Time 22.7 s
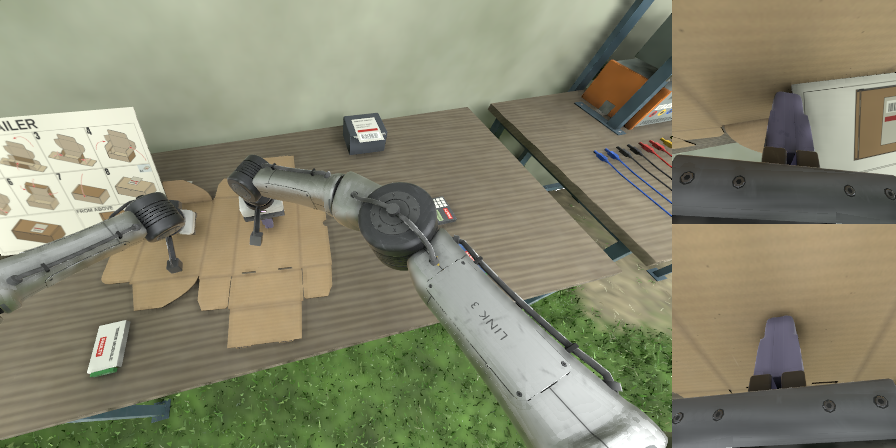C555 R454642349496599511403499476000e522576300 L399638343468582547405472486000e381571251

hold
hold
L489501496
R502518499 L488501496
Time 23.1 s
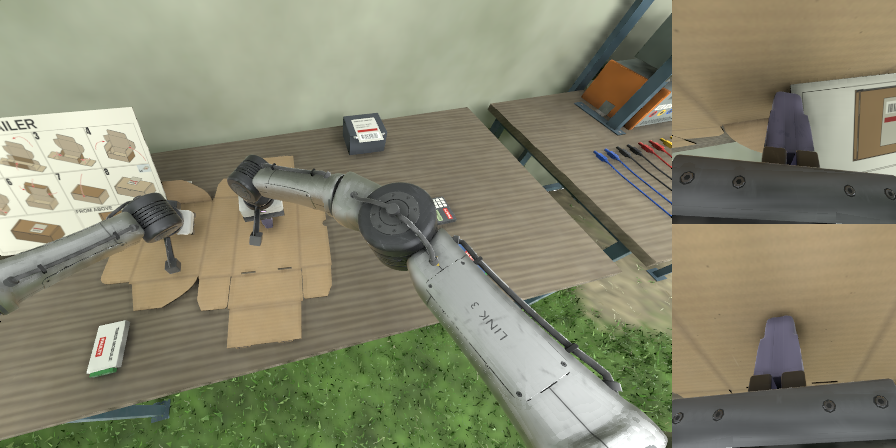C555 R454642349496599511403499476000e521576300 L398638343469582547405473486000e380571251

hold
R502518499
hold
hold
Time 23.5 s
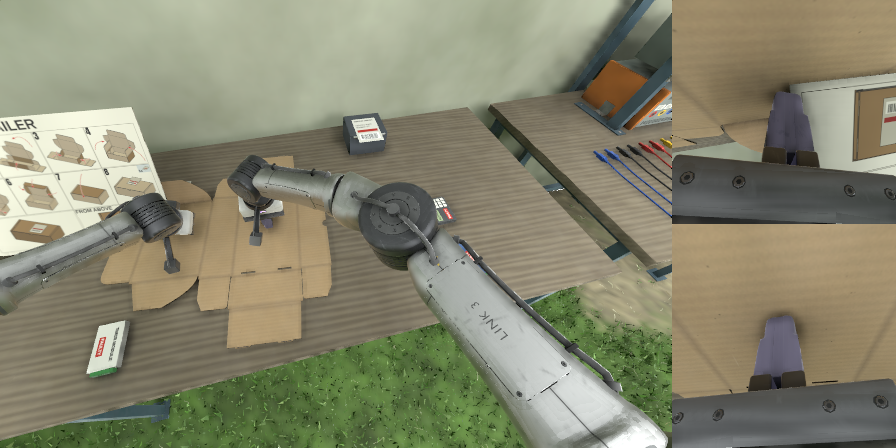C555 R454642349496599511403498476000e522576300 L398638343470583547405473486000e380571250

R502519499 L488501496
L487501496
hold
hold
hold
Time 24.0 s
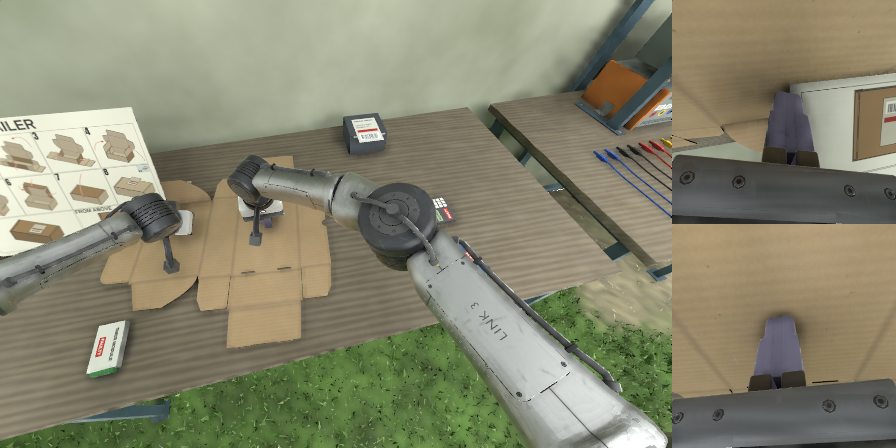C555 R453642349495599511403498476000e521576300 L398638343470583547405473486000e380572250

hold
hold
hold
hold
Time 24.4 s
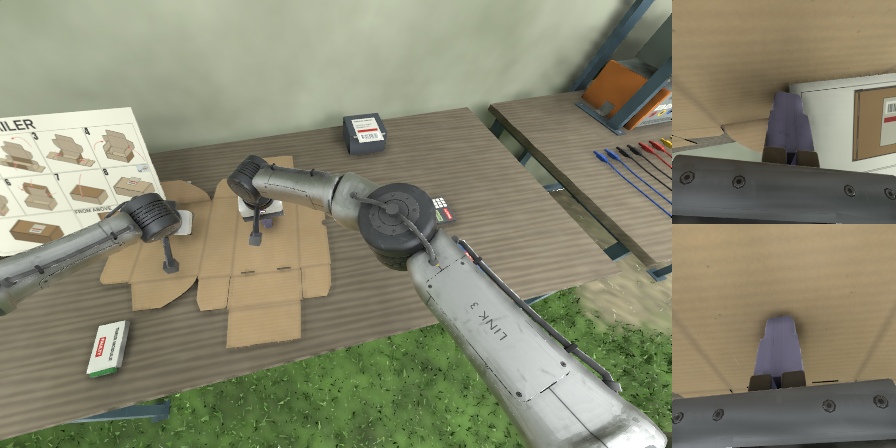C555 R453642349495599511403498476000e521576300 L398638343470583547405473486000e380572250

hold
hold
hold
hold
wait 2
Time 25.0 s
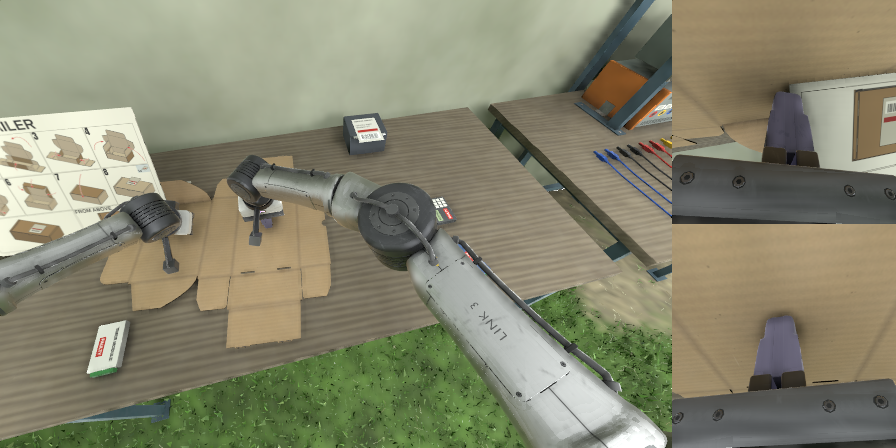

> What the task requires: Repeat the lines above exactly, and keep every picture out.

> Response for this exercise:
Time 22.7 s
C555 R454642349496599511403499476000e522576300 L399638343468582547405472486000e381571251

hold
hold
L489501496
R502518499 L488501496
Time 23.1 s
C555 R454642349496599511403499476000e521576300 L398638343469582547405473486000e380571251

hold
R502518499
hold
hold
Time 23.5 s
C555 R454642349496599511403498476000e522576300 L398638343470583547405473486000e380571250

R502519499 L488501496
L487501496
hold
hold
hold
Time 24.0 s
C555 R453642349495599511403498476000e521576300 L398638343470583547405473486000e380572250

hold
hold
hold
hold
Time 24.4 s
C555 R453642349495599511403498476000e521576300 L398638343470583547405473486000e380572250

hold
hold
hold
hold
wait 2
Time 25.0 s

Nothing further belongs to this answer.